Machine learning is the application of algorithms to extract information from datasets by way of understanding it. This "understanding" usually means fitting a model on the dataset. It overlaps considerably with data mining, where one is usually more concerned with getting the information than with the modeling aspect. It also overlaps with artificial inteligence, mathematical optimization and inferential statistics.

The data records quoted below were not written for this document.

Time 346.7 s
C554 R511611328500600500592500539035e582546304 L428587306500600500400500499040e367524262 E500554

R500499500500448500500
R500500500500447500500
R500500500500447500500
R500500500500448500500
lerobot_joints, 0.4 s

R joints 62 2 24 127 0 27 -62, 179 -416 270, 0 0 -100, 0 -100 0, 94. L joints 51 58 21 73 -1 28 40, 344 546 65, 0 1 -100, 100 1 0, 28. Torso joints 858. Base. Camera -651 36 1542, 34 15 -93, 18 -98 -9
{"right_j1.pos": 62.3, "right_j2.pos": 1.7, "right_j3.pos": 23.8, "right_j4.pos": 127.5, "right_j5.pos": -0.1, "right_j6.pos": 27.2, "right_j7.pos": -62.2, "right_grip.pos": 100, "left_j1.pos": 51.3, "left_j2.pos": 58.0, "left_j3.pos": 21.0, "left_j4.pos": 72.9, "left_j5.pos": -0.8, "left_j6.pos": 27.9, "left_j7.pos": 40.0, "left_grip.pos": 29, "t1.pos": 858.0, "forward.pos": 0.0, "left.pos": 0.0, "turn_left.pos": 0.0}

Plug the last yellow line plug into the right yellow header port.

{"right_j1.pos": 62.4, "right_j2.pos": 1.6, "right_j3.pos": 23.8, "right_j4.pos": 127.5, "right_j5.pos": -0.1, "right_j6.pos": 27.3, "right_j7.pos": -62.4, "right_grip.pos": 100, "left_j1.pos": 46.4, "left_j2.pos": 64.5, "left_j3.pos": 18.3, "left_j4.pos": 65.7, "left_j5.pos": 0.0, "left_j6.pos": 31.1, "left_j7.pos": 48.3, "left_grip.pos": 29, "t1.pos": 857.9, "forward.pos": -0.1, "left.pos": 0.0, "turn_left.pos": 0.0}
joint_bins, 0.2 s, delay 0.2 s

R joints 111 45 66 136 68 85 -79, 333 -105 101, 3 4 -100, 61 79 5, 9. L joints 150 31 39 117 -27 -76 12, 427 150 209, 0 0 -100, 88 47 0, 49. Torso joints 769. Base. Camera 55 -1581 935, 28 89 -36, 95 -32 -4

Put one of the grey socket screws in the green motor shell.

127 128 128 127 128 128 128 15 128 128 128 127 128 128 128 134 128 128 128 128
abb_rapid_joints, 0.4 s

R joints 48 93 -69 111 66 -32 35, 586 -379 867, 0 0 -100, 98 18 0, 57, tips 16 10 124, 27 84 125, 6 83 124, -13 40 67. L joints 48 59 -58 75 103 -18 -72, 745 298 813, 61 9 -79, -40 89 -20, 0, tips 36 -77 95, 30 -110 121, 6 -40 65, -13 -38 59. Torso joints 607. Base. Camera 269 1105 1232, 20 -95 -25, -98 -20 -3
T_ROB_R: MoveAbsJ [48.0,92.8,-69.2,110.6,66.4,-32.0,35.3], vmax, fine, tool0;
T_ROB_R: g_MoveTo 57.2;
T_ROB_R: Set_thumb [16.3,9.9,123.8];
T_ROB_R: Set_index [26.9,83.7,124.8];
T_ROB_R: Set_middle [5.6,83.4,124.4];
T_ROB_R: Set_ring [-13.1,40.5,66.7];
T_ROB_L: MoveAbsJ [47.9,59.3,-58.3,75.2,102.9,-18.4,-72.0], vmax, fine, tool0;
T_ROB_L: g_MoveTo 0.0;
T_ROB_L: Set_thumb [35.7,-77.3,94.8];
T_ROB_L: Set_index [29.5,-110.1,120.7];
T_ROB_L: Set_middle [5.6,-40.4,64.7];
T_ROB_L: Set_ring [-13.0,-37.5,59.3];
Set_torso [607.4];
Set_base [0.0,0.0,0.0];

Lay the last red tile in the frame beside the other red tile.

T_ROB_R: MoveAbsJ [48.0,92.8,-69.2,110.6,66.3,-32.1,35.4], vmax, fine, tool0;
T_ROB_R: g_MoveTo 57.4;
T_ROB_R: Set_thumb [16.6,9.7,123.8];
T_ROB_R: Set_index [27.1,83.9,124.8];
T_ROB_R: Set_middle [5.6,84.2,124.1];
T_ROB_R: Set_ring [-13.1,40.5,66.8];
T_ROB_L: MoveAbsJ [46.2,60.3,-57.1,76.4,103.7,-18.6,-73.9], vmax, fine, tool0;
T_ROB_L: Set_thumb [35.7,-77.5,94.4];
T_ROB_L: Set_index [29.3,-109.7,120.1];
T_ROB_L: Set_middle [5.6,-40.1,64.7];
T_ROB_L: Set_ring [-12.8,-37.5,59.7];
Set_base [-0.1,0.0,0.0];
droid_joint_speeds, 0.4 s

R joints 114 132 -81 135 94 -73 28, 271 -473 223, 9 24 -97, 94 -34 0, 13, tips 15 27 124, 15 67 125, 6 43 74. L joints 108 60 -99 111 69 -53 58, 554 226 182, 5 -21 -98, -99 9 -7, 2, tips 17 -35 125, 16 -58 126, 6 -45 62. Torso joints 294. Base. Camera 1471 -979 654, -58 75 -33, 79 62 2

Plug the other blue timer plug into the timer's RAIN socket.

Few are experts on machine learning and even fewer can find the best model to match a certain dataset. But ML is becoming so ubiquitous that even school kids need to learn it. From the average person point of view, as long as the validation tests show a good fit, any model is good enough, so the question usually shifts from modeling to easy implementation and good validation procedure. On Python there are several libraries that also stand out, and this is a personal list:
This figure was made by the creator of Scikit-learn. While the methods described in it matter less, the distinction between the covered problem classes is more important. You also have to keep in mind that this is only the simple core of ML, and there are entire classes of algorithms that are either not covered by scikit-learn (such as genetic algorithms or most neural networks) or covered in too small detail (bayesian learning). For these there are other specific Python libraries, aditionally a certain class of algorithms may only be available on a certain program or language, and bindings are usually provided for Python.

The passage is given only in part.